Она дружески протянула ему руку, позволила поцеловать себя в лоб и проводила молодого графа до садовой калитки, которую сама отворила.
– Я жду вас завтра утром, к завтраку, – сказала она, – приезжайте открыто, на своих лошадях. До свидания.
– Странная женщина, – проговорил граф про себя. – Я явился к ней как отчаянный искатель приключений, а выхожу искренним другом, готовым для нее в огонь и в воду… Неужели я в самом деле люблю ее?..
Баккара возвратилась к себе в будуар и увидела маленькую жидовочку, спящую на кушетке крепким сном.
– Боже, – подумала она, – эта ужасная способность покрыта такою непроницаемостью, в ней столько неопределенного, в ответах этой малютки столько противоречий, что, кажется, я никогда не открою всей истины. Она сказала мне уже, что сэр Вильямс меня ненавидит, что он питает злобу к маркизу, Фернану, Леону и в особенности к своему брату Арману; она мне, наконец, сказала, что есть еще человек, который хочет погубить г-жу Ван-Гоп, и что человека этого зовут Шерубен; но она не открыла мне пути, которым этот отвратительный сэр Вильямс хочет достигнуть осуществления своих коварных замыслов и козней… Боже, дай мне силы разрушить этот лабиринт несчастий!.. Надо, однако, во что бы то ни стало узнать, что может быть общего между таким ангелом, как маркиза Ван-Гоп, и таким мрачным существом, как Шерубен. Де Камбольх дрался с ним, и, узнав это, маркиза чуть не лишилась чувств… Чем это объяснить?.. Я положительно становлюсь в тупик-Баккара подошла к спящей девочке и положила ей руку на лоб.
– Я хочу, чтобы ты видела и говорила, – сказала она вдохновенным голосом.
Оскар де Верни, т. е. господин Шерубен, расставшись с Рокамболем на бульваре, направился к своему дому в улице Пепиньер.
– Я играю в весьма рискованную игру, – говорил он про себя, – если Баккара меня не полюбит, то этот дьявол убьет меня; если же я выиграю это пари, то буду обладать пятьюстами тысячами франков.
При этом лицо его осветилось самодовольной улыбкой.

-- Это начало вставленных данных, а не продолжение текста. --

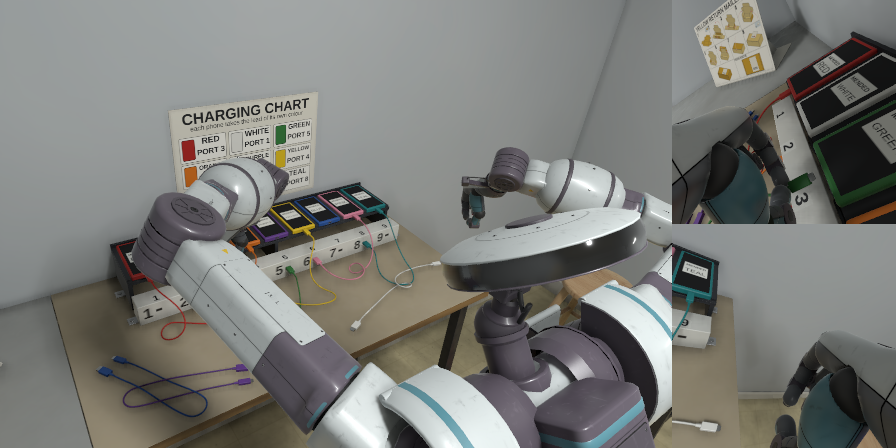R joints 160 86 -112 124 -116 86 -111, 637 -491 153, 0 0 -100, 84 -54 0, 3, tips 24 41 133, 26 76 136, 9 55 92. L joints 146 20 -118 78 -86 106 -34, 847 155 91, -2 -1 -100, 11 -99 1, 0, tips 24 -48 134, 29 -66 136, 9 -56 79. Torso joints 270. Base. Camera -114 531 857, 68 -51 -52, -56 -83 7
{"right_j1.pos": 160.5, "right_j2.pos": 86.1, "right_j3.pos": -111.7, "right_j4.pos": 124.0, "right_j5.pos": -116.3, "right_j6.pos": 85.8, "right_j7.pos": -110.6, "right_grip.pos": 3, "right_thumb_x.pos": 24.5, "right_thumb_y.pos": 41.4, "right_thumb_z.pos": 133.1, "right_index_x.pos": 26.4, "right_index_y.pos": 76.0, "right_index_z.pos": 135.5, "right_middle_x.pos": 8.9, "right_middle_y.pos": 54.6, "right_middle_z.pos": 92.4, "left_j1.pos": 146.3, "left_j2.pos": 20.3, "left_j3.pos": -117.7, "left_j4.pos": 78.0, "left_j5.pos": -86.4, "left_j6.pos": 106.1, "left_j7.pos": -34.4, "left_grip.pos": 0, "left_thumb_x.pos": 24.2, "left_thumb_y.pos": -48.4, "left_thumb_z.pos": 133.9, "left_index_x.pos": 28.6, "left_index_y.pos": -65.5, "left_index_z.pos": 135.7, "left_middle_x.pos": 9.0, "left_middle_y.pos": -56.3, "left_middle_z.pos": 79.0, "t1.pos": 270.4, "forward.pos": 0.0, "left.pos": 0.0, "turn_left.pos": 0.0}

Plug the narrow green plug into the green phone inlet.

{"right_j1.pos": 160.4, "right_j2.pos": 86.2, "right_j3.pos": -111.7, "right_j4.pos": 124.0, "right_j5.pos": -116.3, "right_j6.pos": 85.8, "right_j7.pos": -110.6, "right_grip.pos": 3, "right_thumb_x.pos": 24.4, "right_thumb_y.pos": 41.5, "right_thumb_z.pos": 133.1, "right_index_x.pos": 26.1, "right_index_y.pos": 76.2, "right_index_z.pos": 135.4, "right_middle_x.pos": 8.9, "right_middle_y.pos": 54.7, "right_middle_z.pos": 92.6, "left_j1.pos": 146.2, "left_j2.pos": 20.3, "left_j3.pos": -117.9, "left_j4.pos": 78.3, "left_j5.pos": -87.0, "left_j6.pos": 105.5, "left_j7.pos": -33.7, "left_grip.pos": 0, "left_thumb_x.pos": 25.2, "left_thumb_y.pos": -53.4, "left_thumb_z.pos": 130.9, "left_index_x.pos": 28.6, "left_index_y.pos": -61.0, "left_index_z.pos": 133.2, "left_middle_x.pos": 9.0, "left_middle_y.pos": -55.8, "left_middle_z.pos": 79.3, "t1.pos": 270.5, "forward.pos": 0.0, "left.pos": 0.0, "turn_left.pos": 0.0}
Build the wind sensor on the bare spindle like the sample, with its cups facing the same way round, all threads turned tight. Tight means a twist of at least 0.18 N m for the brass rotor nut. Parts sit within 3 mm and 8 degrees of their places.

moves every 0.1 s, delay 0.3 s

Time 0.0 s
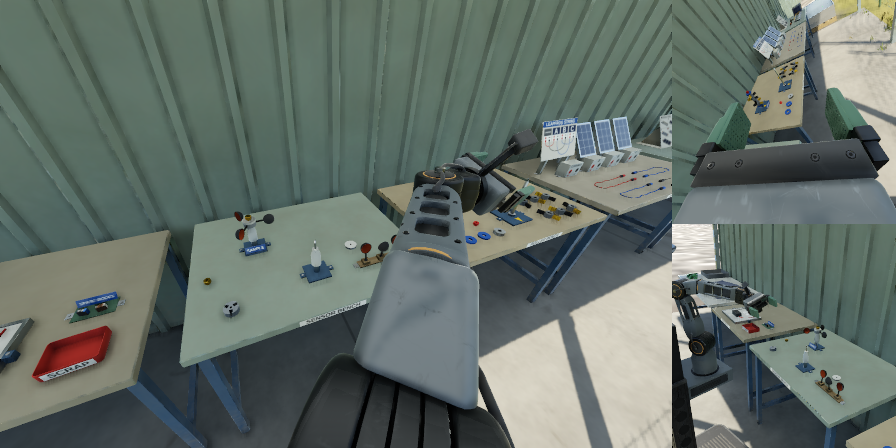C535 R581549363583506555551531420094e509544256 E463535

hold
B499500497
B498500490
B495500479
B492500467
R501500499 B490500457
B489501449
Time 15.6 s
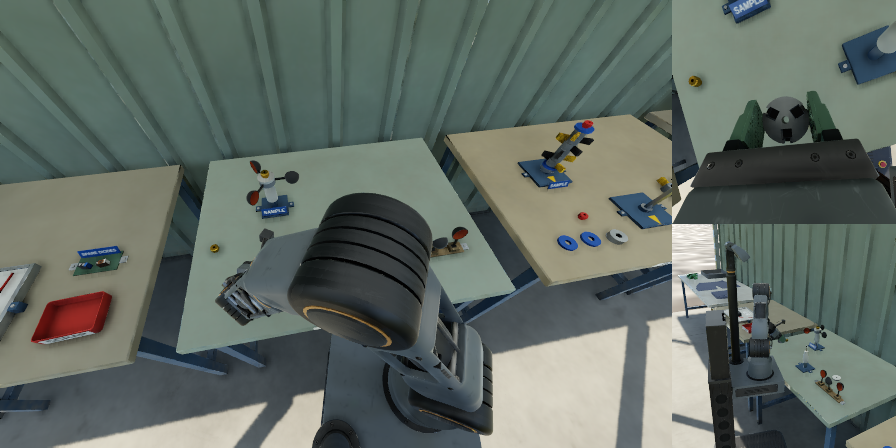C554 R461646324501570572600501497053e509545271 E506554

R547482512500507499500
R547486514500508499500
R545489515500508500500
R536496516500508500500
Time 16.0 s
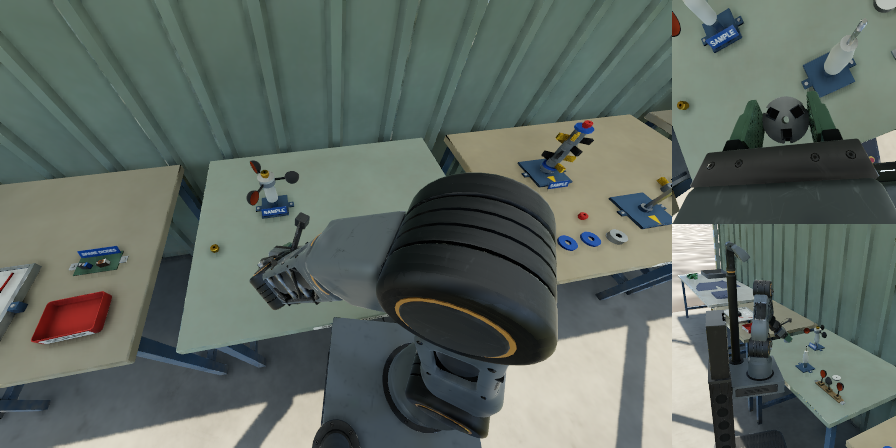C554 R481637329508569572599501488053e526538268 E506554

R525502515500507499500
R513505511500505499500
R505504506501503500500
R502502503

– Ну, а если мне не позволят держать это пари? – продолжал он, нахмурившись. – Черт возьми! я сделал непростительную глупость, поступив в общество червонных валетов… положим, что у меня не было средств к жизни… Я работаю добросовестно, спрашивается, по какому праву они вмешиваются в мои личные дела и налагают на них запрещение?..
Придя домой, он отворил окно своей маленькой гостиной, выходившее в сад, и начал напевать какую-то арию.
Сквозь деревья виднелся флигель, занимаемый госпожой Маласси. Лишь только Шерубен пропел несколько слов, в окне флигеля показался свет.
Молодой человек тотчас же спустился вниз, прошел через двор и сад и вошел в тихо отворившуюся дверь флигеля. В прихожей было совершенно темно, но маленькая, нежная ручка взяла Шерубена за руку и повела вверх по темной лестнице и затем по коридору, в конце которого наконец открылась дверь. Дверь эта вела в спальню госпожи Маласси, освещенную лишь огнем догоравшего камина.
Шерубен вошел в эту комнату, и дверь тотчас же была тщательно затворена.
– Добрейший господин де Верни, – проговорила вдова, садясь, – вы сделали непростительную ошибку.
– Какую?
– Вы поторопились с выздоровлением.
– Как так?
– В глазах маркизы вы были опасно ранены. Из опасения за ваше здоровье сочувствие ее к вам увеличилось.
– Но разве она знает, что я уже выздоровел?
– Знает: она была здесь.
– Когда?
– Вечером, в пять часов.
– Кто же ей говорил о моем выздоровлении?
– Когда она была здесь, я послала горничную к привратнице – узнать о вашем здоровье.
– Ну и что же?
– Привратница сказала, что вы вышли с господином де Камбольхом, навещавшим вас ежедневно во время болезни, и что вы, должно быть, чувствуете себя хорошо, потому что были очень веселы.
. – А, черт возьми!., это скверно.
– До возвращения горничной маркиза была ужасно расстроена. Но, услышав известие о вас, она вдруг повеселела, и на губах ее заиграла самодовольная улыбка.»